We are finally drying out here in California after an epic cold and wet Winter. Now the dance of getting pastures dried out enough for not only grass to grow but also to rotationally graze the cows that are happily moving around. These cycles of the Earth and the natural world are often absent in industrial agricultural that does not possess biodiversity or the normal movement of ruminants. Where feed is shipped from global sources to confined barns or pens where the animals are kept.
Regenerative Practices with Multiple Generations
Can you imagine your own health if you were constrained to a small area and eating the same thing day after day?(sounds like your college dorm room) Contrast that to the farming systems of our Redwood Coast where rich, verdant pastures sprout native grasses, clovers and wild flowers and the cows have an acre or two each to wander. Mammals(us included) need movement and diversity of diet and interactions.

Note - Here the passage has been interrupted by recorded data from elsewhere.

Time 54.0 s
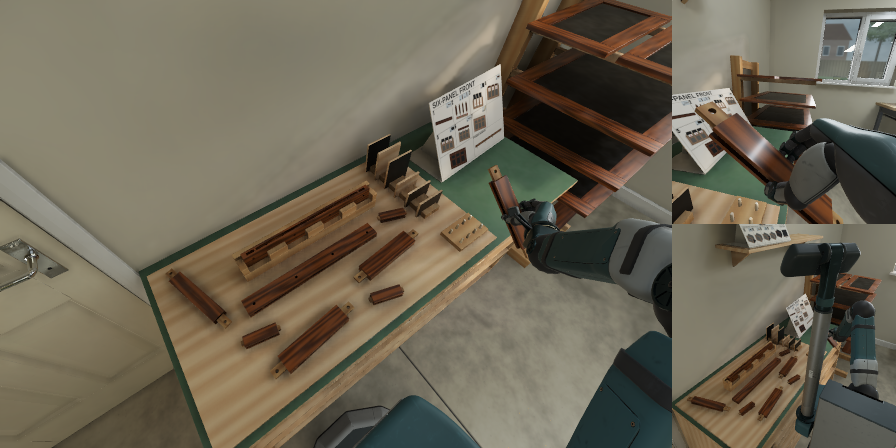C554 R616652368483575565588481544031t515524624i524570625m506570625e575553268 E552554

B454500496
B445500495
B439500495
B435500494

We have been rolling out our rebranding that begins to tell a deeper story of the where, why and the how of our farming and cheese making. While organic standards focus on what doesn’t go into the soil or the animals, increasingly we are aware of the importance of the incredible array of life that exists beneath the surface of healthy soil and the rich ecosystem of biodiversity. We are blessed to partner with our farmers who have been regeneratively farming long before it became the cool terms adopted by global food conglomerates.
Many have been caring for these lands for five or six generations and they have learned that there is a natural size and rhythm that must be maintained. This is a place that with a small land mass of the river plains that make their way from the timbered coastal ranges that are the lungs of our nation’s most populous state.